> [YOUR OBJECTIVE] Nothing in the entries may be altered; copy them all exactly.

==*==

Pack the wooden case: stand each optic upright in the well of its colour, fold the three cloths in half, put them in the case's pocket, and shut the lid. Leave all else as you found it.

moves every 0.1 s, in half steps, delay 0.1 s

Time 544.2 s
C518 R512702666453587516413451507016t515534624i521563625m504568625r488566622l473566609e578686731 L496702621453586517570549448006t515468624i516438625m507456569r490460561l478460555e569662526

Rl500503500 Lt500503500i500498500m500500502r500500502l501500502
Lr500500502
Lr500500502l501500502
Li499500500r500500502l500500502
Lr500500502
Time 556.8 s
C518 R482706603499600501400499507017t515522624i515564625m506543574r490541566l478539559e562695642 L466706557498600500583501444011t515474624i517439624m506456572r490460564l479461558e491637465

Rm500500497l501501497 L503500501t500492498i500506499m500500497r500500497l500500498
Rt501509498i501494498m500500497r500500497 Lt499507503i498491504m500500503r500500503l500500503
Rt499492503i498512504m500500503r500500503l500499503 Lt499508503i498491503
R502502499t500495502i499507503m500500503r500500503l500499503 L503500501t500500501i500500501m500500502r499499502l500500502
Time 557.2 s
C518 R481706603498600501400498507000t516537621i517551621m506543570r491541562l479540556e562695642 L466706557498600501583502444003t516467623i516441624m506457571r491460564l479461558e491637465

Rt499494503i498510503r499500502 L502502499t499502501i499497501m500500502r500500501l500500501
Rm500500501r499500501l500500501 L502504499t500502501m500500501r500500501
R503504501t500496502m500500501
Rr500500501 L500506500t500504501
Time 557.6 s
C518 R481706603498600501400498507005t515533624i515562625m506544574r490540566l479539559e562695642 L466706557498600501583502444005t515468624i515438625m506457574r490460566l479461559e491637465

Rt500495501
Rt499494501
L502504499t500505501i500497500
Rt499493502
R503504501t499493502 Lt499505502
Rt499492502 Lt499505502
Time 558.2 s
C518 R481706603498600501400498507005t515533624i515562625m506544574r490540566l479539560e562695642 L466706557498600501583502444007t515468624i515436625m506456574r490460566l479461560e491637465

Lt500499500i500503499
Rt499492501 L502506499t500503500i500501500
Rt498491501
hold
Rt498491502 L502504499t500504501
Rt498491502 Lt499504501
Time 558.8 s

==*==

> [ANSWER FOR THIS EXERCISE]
Pack the wooden case: stand each optic upright in the well of its colour, fold the three cloths in half, put them in the case's pocket, and shut the lid. Leave all else as you found it.

moves every 0.1 s, in half steps, delay 0.1 s

Time 544.2 s
C518 R512702666453587516413451507016t515534624i521563625m504568625r488566622l473566609e578686731 L496702621453586517570549448006t515468624i516438625m507456569r490460561l478460555e569662526

Rl500503500 Lt500503500i500498500m500500502r500500502l501500502
Lr500500502
Lr500500502l501500502
Li499500500r500500502l500500502
Lr500500502
Time 556.8 s
C518 R482706603499600501400499507017t515522624i515564625m506543574r490541566l478539559e562695642 L466706557498600500583501444011t515474624i517439624m506456572r490460564l479461558e491637465

Rm500500497l501501497 L503500501t500492498i500506499m500500497r500500497l500500498
Rt501509498i501494498m500500497r500500497 Lt499507503i498491504m500500503r500500503l500500503
Rt499492503i498512504m500500503r500500503l500499503 Lt499508503i498491503
R502502499t500495502i499507503m500500503r500500503l500499503 L503500501t500500501i500500501m500500502r499499502l500500502
Time 557.2 s
C518 R481706603498600501400498507000t516537621i517551621m506543570r491541562l479540556e562695642 L466706557498600501583502444003t516467623i516441624m506457571r491460564l479461558e491637465

Rt499494503i498510503r499500502 L502502499t499502501i499497501m500500502r500500501l500500501
Rm500500501r499500501l500500501 L502504499t500502501m500500501r500500501
R503504501t500496502m500500501
Rr500500501 L500506500t500504501
Time 557.6 s
C518 R481706603498600501400498507005t515533624i515562625m506544574r490540566l479539559e562695642 L466706557498600501583502444005t515468624i515438625m506457574r490460566l479461559e491637465

Rt500495501
Rt499494501
L502504499t500505501i500497500
Rt499493502
R503504501t499493502 Lt499505502
Rt499492502 Lt499505502
Time 558.2 s
C518 R481706603498600501400498507005t515533624i515562625m506544574r490540566l479539560e562695642 L466706557498600501583502444007t515468624i515436625m506456574r490460566l479461560e491637465

Lt500499500i500503499
Rt499492501 L502506499t500503500i500501500
Rt498491501
hold
Rt498491502 L502504499t500504501
Rt498491502 Lt499504501
Time 558.8 s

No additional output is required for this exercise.